Monday, March 23, 2015


Valinda Bolton
It was a stunning, spectacular and unexpected defeat. I lost a re-election bid in an Election Day tsunami that really had nothing to do with me personally, and yet had everything to do with me. The day after I found myself with a job that would soon end, and no plan and no prospects. It was a small glimpse into what David felt when he said "my eyes are worn out in angry sorrow" (Psalms 31:9) and when he felt "ridiculed by his adversaries" (31:11). And yes, if I'm honest I felt that many I had tried hard to serve had repaid me "evil for good, leaving me desolate" (35:12). 

What saw me through were faithful family and friends who loved me and treated me exactly the same post-election as they had before, which is to say, the same as they did before I was elected in the first place. They laughed at my jokes, asked for my opinion, sometimes got irritated at me for good reason, encouraged me, hung out with me, and propped me up. In short, my faith community was a Davidic voice holding out the truth that God is unfailingly faithful and that through God we will have the strength to bear the troubles we meet.

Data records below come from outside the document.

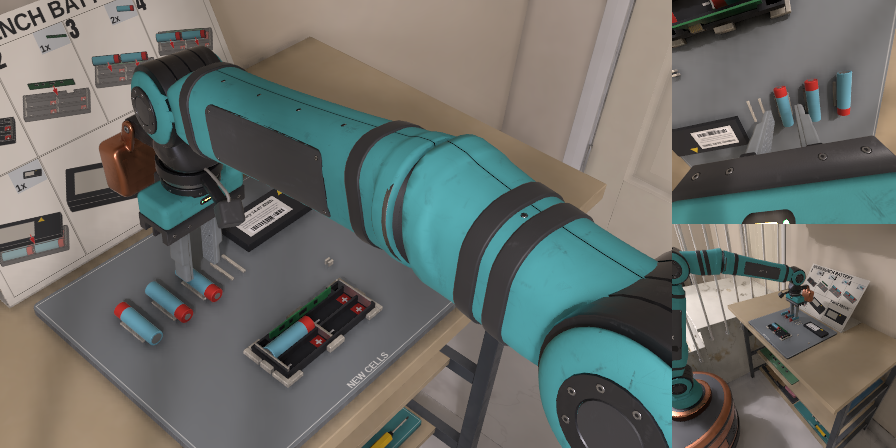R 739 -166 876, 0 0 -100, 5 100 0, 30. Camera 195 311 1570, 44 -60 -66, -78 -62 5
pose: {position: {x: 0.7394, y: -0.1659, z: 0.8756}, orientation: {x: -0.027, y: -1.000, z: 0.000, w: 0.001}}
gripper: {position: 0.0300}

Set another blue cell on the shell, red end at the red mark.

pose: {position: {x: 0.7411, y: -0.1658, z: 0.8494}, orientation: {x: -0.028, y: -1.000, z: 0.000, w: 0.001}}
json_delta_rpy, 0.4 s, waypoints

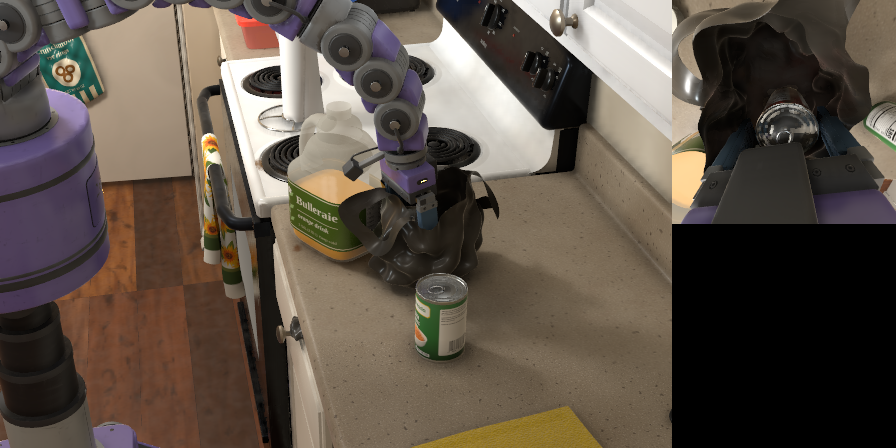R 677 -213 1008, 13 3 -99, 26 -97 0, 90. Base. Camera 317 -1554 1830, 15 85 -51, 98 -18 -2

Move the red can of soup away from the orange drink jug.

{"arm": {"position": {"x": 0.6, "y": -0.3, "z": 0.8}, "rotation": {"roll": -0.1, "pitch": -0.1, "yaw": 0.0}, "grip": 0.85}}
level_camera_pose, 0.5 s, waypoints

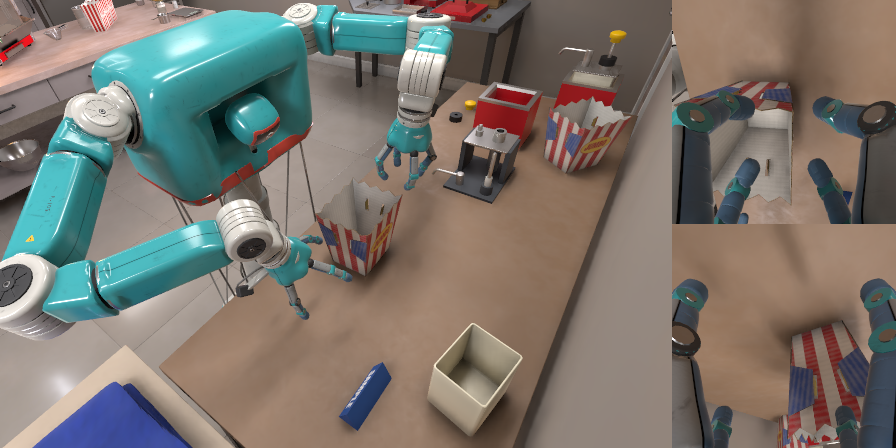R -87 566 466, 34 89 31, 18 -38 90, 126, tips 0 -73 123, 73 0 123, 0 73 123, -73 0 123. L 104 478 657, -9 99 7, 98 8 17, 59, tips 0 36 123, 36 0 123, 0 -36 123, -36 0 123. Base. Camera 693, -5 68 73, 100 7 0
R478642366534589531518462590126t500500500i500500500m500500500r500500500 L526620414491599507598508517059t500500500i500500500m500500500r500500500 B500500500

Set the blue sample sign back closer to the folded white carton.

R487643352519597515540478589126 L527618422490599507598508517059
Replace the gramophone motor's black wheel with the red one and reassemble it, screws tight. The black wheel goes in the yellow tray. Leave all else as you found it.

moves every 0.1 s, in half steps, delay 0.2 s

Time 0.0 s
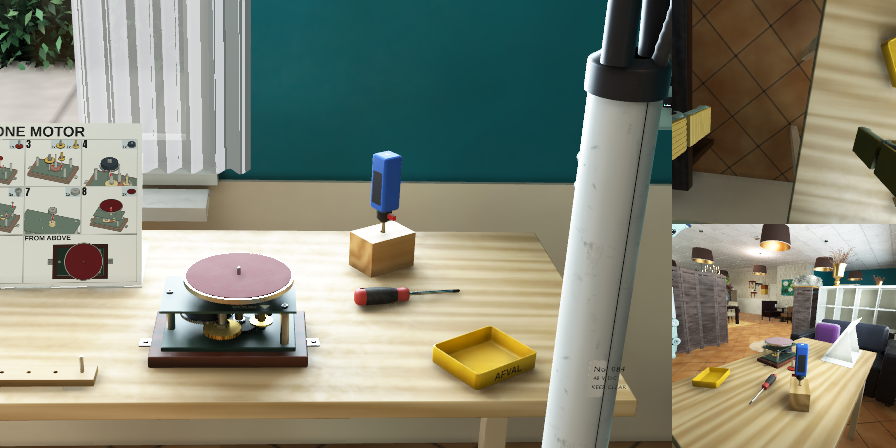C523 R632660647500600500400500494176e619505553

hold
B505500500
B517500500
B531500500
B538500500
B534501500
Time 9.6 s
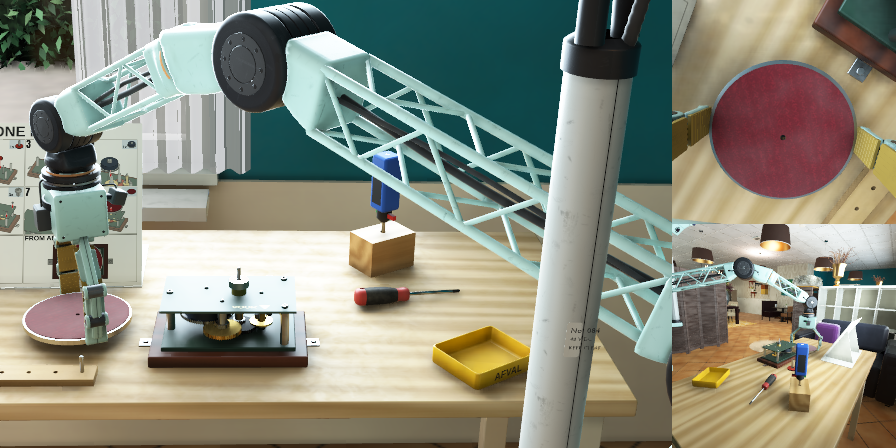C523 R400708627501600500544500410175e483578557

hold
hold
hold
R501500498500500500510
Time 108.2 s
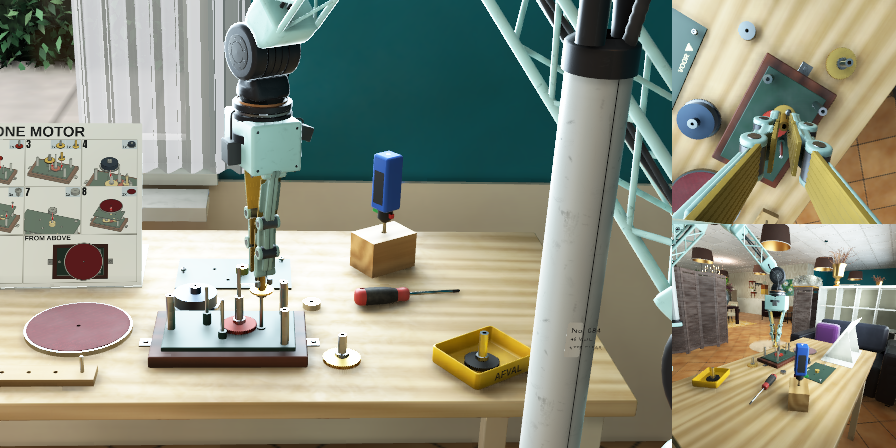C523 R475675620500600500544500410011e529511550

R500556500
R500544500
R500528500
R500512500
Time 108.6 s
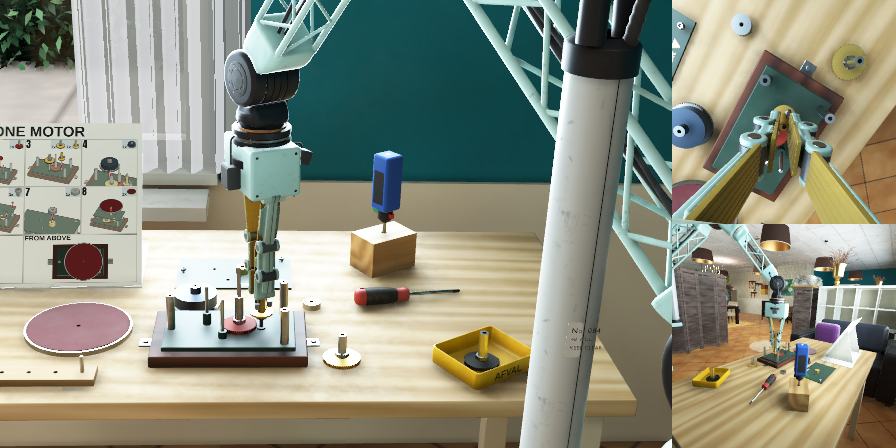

My loss was relatively minor, but all around me and throughout my life there have been those who suffered so much more and hung on to their faith and belief in what God can do.  

They were like the great example of the blind man in John, who realizing all that Jesus risked in giving him sight, seems to say, I am bound to stand by him because of all he has done for me.  And because these good people believed it, I worked to believe it until eventually my sense of a loving God whose grace is available to all once again became stronger than a sense of God as capricious and arbitrary. Over and over I kept thinking of that wonderful hymn, Oh Love that Will Not Let Me Go.  Exile, especially self-imposed exile, is an ugly place and I avoided it.

When I first read the scriptures given to me to write this JourneyLent blog I thought, "Wow! What a random assortment of scriptures. What am I supposed to do with this?" It did occur to me that they were probably not pulled randomly out of a hat, but I couldn't seem to find a common thread. My initial take on trying to find a theme was something along the lines of: Life can be really hard, heart-breaking and scary; Grateful there is God! 

So I thought about it, mulled it over (which is kind of like praying with your eyes open), and, in the interest of full disclosure, read some commentaries written by people more knowledgeable than me. I thought about my own journey and the more difficult walk that others I love and admire have walked.  What I came away with as a theme for these verses taken together is: Life can be really hard, heart-breaking and scary; Grateful there's God! And Easter!

During this Lenten season do you have definitions of what it means to be successful that is keeping you from feeling the true depth of Gods grace given to you?
If you are facing struggles during this season, are there ways that your faith community can prop you up?  Will you let them?